“Em que você se inspira para criar suas narrativas?”
Essa é a pergunta que mais tenho ouvido de leitores do meu romance “O Segredo da Boneca Russa”.
“Sinceramente, não sei”, respondo, diante do semblante desapontado do interlocutor.
Entendo que é natural querer saber de onde vem a inspiração dos escritores. Eu também tenho essa curiosidade. Mas tudo o que posso dizer é que as minhas “inspirações” não têm fórmula pronta. Um simples passeio de bike pode transformar tudo.
Lembro que, em 2014, eu estava em Paris iniciando a criação da personagem-narradora, Joëlle, e saía diariamente no final da tarde – de bike ou a pé – para dar uma relaxada.
Em uma dessas escapadas, cheguei ao Jardin du Luxembourg e não quis devolver a bike na estação velib que fica bem ao lado. Então, tive que caminhar empurrando a bicicleta, já que não é permitido pedalar dentro no parque.

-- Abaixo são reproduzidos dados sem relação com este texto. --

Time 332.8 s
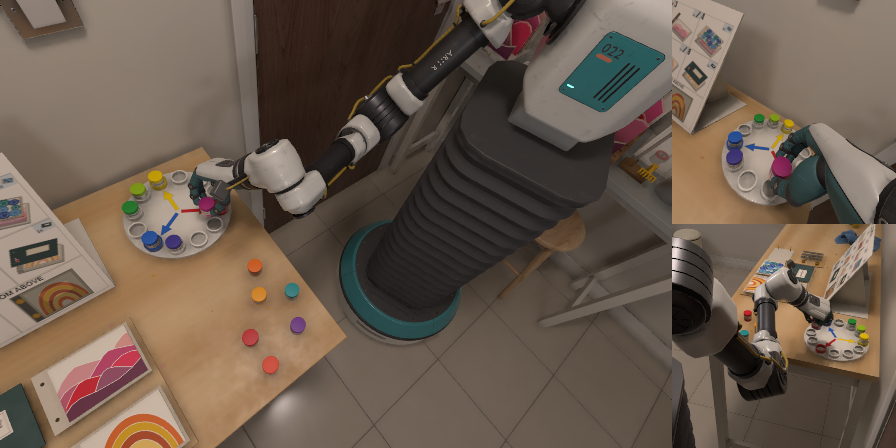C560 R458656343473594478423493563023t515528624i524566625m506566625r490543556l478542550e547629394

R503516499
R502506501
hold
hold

Foi exatamente esse detalhe que me permitiu observar melhor uma das mais espetaculares esculturas do local. Eu já estava cansada e resolvi sentar em uma das cadeiras que circundam a Fonte Médici. Encostei a bike na grade da fonte e, nesse momento, aproximou-se um jovem casal. Eles ficaram abraçados em silêncio admirando a bela obra.
A visão dos dois apaixonados diante de Acis e Galatea inspirou-me a criar André, o namorado que Joëlle deixou em Paris quando partiu com a mãe para o Brasil. “Caminhamos de mãos dadas até a Fonte Médici, um lugar que eu considerava mágico. (pág. 92)
De outra vez, eu caminhava pela rue Fleurus quando reparei em um grupinho animado de turistas fotografando em frente a um prédio. Diminuí o passo para observá-los discretamente. Falavam em inglês e apontavam para uma placa na fachada. Quando eles se afastaram, pude ler que ali havia morado Gertrude Stein. Resolvi incluir o fato no trajeto diário da sonhadora Joëlle. (pág. 141)
Enfim, caminhando ou pedalando, a tal “inspiração” me chega da forma mais inesperada. Penso que tem mais a ver com intuição, sensibilidade, de enxergar a complexidade da vida em situações aparentemente banais. É isso.